Happily his seat was salvaged, and a week later Zhou finished 14th at the Red Bull Ring.

“I was quite happy to have a back-to-back race,” he said. “If I had a summer break just after that [crash], that would be terrible because you would be asking the questions and you’d be thinking about it, repeated questions… even though you try to avoid it, you somehow find it somewhere.”

Until the shocking events of Silverstone, Zhou had made a solid start to his career at the pinnacle of motorsport. He arrived in F1 after finishing third in Formula 2 with Virtuosi last year.

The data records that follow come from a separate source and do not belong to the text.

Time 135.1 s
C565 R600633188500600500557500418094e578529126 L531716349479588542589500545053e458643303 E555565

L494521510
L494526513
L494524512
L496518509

Once a Ferrari Driver Academy member, Zhou moved to Renault’s junior programme, which became Alpine. But with Fernando Alonso and Esteban Ocon occupying both their F1 seats for 2022, Zhou landed a drive at Alfa Romeo instead, and is the only rookie on the grid this year.

Inevitably, some suggested Alfa Romeo swooped to signed the first Chinese driver to race in F1 in the hopes of a sales boost in his homeland. It was widely noted that his fellow Alpine junior Oscar Piastri won the F2 title at his first attempt last year but has been overlooked for promotion to F1.

However Zhou made a dream start to his first season by picking up a point in Bahrain. He came close to doing the same at the next two rounds, finishing 11th in Jeddah and Melbourne.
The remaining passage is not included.